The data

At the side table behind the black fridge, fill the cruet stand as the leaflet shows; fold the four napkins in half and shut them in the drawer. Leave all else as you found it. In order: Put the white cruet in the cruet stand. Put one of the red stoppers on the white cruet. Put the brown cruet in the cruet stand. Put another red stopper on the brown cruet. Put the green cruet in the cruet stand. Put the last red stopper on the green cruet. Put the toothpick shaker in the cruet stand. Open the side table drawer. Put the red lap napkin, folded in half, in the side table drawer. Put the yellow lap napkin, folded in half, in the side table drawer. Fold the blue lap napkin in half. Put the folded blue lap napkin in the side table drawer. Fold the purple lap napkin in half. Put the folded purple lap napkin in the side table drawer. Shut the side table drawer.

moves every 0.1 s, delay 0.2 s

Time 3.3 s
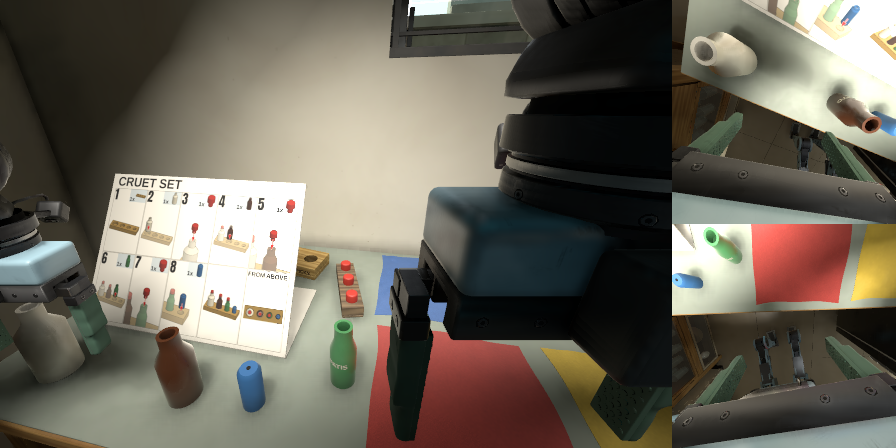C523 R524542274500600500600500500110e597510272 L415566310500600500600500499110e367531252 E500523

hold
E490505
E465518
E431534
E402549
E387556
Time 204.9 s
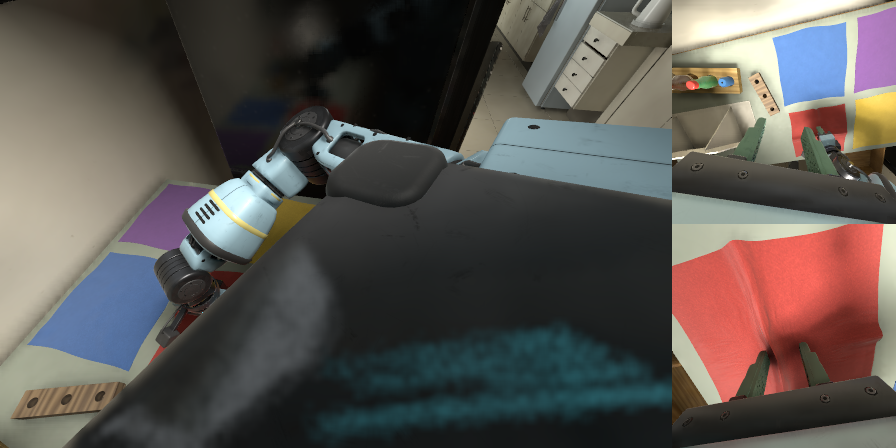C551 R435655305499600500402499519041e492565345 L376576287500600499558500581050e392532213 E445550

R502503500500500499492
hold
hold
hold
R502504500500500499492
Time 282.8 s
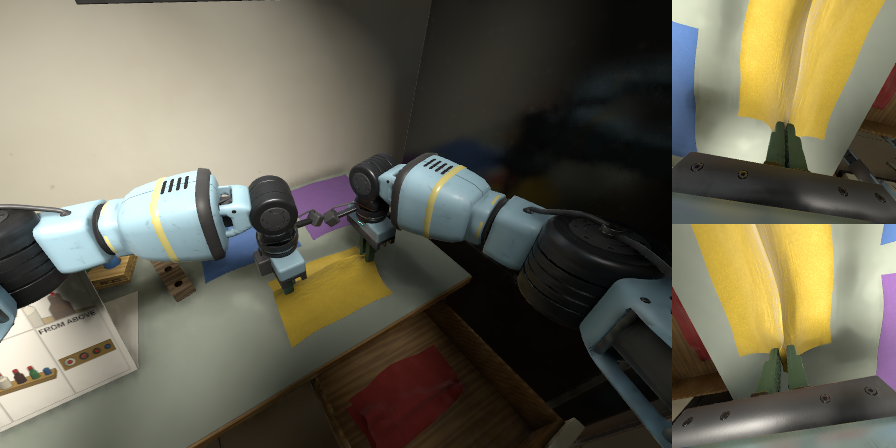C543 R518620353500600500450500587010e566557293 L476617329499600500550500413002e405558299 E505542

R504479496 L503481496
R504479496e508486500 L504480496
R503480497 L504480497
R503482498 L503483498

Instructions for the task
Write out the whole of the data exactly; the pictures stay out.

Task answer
At the side table behind the black fridge, fill the cruet stand as the leaflet shows; fold the four napkins in half and shut them in the drawer. Leave all else as you found it. In order: Put the white cruet in the cruet stand. Put one of the red stoppers on the white cruet. Put the brown cruet in the cruet stand. Put another red stopper on the brown cruet. Put the green cruet in the cruet stand. Put the last red stopper on the green cruet. Put the toothpick shaker in the cruet stand. Open the side table drawer. Put the red lap napkin, folded in half, in the side table drawer. Put the yellow lap napkin, folded in half, in the side table drawer. Fold the blue lap napkin in half. Put the folded blue lap napkin in the side table drawer. Fold the purple lap napkin in half. Put the folded purple lap napkin in the side table drawer. Shut the side table drawer.

moves every 0.1 s, delay 0.2 s

Time 3.3 s
C523 R524542274500600500600500500110e597510272 L415566310500600500600500499110e367531252 E500523

hold
E490505
E465518
E431534
E402549
E387556
Time 204.9 s
C551 R435655305499600500402499519041e492565345 L376576287500600499558500581050e392532213 E445550

R502503500500500499492
hold
hold
hold
R502504500500500499492
Time 282.8 s
C543 R518620353500600500450500587010e566557293 L476617329499600500550500413002e405558299 E505542

R504479496 L503481496
R504479496e508486500 L504480496
R503480497 L504480497
R503482498 L503483498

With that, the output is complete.